Где, на какой линии остановят фашистов? Надолго ли черная лава оккупации зальет землю, покроет все прежнее?
По больнице прошел слух, что всех повезут в Гродно: там формируется лагерь военнопленных.
— Ну, в лагере о нас немцы позаботятся как следует, — саркастически произнес Томилин и повернулся к стене.
Гришу пришел навестить его однополчанин, пожилой старшина, с ожогами лица и рук. Услышав разговор об отправке в Гродно, он возразил:
— Говорят не в Гродно, а в Лиду нас погонят.
Лагерь военнопленных... Там уж гитлеровцы «позаботятся...»
Прошло,еще несколько дней в напряжении. Немцы не появляются, хочется надеяться: авось они не тронут раненых, забудут о нас. Больница кажется якорем спасения. Пусть бы кость срослась и тогда отсюда не трудно уйти! В лесу найти своих, а затем продвигаться к линии фронта.
Надежды эти рухнули шестого июля; В полдень в коридоре послышался топот, крики: Schnell! Schnell![1]

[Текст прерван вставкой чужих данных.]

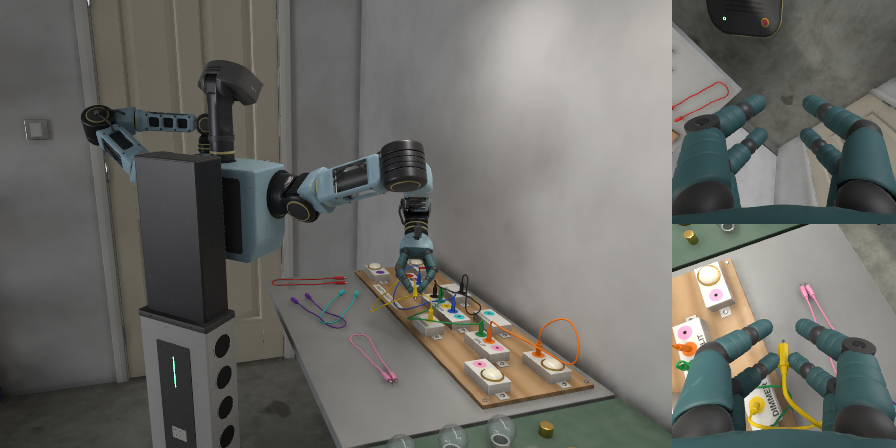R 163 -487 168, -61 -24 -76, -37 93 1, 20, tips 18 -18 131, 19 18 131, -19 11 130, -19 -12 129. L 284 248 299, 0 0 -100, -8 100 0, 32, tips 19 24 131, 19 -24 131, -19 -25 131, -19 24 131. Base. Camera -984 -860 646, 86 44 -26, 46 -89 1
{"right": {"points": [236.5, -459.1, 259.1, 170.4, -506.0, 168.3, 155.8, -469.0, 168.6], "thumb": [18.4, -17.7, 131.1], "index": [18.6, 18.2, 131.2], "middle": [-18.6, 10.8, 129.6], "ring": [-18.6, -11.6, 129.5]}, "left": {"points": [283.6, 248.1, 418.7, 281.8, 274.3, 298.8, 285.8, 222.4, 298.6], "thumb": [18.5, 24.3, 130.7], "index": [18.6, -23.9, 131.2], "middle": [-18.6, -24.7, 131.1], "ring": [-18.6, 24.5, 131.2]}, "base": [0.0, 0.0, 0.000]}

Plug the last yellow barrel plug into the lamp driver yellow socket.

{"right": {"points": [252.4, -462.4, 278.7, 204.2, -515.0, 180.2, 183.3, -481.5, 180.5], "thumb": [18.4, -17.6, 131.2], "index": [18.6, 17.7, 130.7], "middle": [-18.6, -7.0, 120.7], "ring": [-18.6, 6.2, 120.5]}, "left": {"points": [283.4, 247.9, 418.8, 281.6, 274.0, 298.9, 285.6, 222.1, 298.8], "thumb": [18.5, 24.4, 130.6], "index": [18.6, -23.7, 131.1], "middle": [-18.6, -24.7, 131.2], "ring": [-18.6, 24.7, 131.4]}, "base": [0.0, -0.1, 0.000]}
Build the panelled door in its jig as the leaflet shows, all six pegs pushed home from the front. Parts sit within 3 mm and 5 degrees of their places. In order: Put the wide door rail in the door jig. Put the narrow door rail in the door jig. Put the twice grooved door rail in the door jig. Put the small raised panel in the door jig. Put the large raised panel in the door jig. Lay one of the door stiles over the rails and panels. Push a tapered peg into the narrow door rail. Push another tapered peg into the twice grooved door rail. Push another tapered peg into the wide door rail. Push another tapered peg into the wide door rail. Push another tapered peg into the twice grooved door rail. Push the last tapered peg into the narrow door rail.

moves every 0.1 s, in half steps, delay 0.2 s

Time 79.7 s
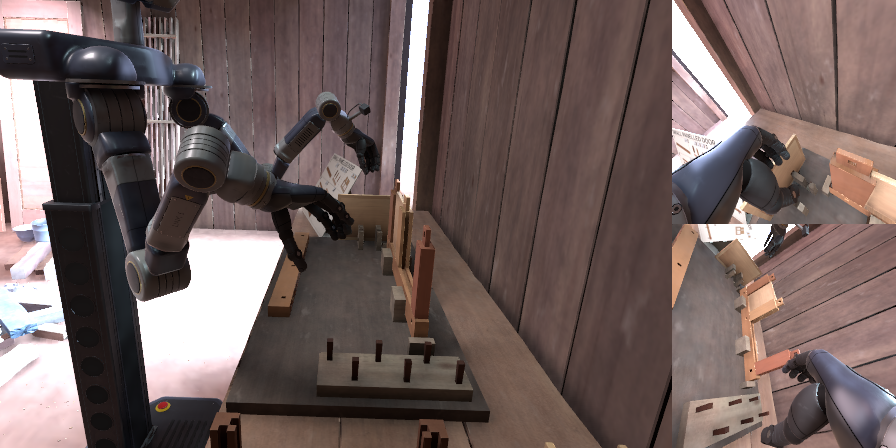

Первым Из палаты вынесли Гришу, за ним меня. Во дворе стоит группа немецких офицеров, за низким забором, на улице, видны грузовики, Один из офицеров, толстый, приземистый, стоит рядом с калиткой и распоряжается погрузкой. Одну руку засунул за пояс, а в другой держит сигару. Вслед каждому раненому — энергичный взмах руки с зажатой сигарой и хриплое, отрывистое:
— Raus! Raus![2]
Шея побагровела, его всего распирает от злобы, самодовольства, от власти над людьми.
Захлопнули задний борт, двое солдат с автоматами уселись на откидных скамьях. Остался ли Томилин в вольнице или его погрузили в следующую машину — я не заметил. Машин немного и забрали лишь часть людей.
Тронулись рывком и поехали на большой скорости. На каждом ухабе резкая боль пронзает ногу. Вот минута спокойной езды, кажется, что и дальше дорога будет ровной, но опять кузов машины подбрасывает верх, носилки дергаются. Лицо и грудь покрываются испариной, тошнота подступает к горлу. У противоположного борта лежит Гриша. Глаза у него закрыты, на мертвенно-бледном лице выделяются посиневшие губы.